Clinical benefit rate (CBR, percent of patients experiencing complete response [CR], partial response [PR] or stable disease [SD] for at least 12 weeks from post cycle 2 to cycle 6 measurements) determined according to the Response Evaluation Criteria in Solid Tumours (RECIST), or by immune-related Response criteria (irRC) in the absence of measurable disease.
Secondary Outcome Measures :
Objective Response Rate (ORR) [ Time Frame: 2 Years ]
ORR is defined as the proportion of patients with confirmed complete response (CR) or confirmed partial response (PR) from post cycle 2 to cycle 6 measurements according to the Response Evaluation Criteria in Solid Tumours (RECIST), relative to the total evaluable patient population.
Duration of Response (DR) [ Time Frame: 2 Years ]

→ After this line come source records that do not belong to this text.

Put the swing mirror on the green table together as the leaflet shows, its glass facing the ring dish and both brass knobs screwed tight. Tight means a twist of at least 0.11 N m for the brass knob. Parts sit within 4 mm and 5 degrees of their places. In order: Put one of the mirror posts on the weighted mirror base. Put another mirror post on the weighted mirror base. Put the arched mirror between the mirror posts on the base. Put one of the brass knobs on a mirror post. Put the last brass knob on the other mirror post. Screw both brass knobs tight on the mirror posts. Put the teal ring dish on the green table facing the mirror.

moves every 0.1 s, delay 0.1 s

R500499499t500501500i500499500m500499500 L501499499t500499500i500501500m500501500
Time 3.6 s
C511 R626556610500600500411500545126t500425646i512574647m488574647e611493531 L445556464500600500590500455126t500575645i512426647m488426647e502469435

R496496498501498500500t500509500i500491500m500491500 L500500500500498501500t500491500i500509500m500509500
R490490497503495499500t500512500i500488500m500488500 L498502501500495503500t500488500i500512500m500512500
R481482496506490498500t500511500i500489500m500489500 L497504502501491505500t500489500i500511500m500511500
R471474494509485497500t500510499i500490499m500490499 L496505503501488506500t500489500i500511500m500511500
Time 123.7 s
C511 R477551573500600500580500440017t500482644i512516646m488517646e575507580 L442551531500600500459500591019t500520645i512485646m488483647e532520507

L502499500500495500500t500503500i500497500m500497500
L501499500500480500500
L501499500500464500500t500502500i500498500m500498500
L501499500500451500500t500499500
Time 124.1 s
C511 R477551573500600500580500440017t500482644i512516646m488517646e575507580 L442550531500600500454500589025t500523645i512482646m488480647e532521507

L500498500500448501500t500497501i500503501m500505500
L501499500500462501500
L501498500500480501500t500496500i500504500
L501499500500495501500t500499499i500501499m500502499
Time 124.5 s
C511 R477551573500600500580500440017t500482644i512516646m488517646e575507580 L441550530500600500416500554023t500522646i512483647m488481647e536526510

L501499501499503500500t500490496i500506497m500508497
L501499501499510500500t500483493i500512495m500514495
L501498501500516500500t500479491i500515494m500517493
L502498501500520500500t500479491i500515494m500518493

DR is defined as the time from the first documentation of objective tumour response to the first documentation of objective tumour progression or to death due to any cause.
Progression-free survival (PFS) [ Time Frame: 3 Years ]
PFS is defined as the time from post cycle 2 measurement to first documentation of objective tumour progression, or to death due to any cause.
Overall survival (OS) [ Time Frame: 3 Years ]
Overall survival (OS) is defined as the time from start of study treatment to date of death due to any cause.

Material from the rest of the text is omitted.